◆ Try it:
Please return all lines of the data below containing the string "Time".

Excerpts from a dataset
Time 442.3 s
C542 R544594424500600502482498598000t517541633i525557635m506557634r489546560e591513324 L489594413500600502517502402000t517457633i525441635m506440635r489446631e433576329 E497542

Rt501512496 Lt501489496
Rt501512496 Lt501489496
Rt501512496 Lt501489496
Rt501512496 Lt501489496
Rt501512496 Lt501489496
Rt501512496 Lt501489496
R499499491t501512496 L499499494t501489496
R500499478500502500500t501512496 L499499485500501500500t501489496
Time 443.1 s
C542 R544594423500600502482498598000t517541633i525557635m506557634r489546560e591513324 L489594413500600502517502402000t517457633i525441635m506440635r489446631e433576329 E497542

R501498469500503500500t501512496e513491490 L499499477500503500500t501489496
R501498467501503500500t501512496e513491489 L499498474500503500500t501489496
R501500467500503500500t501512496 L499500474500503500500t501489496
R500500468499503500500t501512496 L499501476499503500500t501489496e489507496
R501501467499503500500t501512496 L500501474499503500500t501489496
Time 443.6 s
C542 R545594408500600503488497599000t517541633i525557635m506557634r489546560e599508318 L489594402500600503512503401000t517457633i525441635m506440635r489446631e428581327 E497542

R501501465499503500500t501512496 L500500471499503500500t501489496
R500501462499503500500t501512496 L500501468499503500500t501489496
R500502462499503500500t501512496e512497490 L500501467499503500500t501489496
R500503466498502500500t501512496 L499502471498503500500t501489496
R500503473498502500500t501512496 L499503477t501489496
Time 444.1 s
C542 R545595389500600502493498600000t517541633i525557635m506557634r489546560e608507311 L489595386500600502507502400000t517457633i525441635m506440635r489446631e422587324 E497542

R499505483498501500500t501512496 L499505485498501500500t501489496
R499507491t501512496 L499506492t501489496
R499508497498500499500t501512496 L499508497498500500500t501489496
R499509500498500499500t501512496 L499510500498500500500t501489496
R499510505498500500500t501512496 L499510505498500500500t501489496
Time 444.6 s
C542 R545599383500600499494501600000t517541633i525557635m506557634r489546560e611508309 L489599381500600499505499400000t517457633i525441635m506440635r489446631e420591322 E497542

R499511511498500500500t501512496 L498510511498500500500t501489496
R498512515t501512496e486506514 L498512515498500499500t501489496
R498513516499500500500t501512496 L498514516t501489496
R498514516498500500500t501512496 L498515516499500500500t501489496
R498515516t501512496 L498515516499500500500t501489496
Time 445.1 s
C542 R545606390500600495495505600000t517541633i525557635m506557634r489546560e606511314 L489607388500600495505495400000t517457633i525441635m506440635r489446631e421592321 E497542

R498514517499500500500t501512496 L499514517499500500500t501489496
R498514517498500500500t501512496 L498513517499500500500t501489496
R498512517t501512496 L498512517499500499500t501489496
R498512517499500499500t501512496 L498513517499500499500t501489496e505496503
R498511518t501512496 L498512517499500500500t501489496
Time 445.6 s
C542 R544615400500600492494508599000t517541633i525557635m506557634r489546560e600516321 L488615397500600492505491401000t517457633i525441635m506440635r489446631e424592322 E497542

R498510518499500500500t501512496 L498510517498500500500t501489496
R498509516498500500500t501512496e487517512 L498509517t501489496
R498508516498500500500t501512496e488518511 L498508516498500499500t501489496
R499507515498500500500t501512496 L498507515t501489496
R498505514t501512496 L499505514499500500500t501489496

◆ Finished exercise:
Time 442.3 s
Time 443.1 s
Time 443.6 s
Time 444.1 s
Time 444.6 s
Time 445.1 s
Time 445.6 s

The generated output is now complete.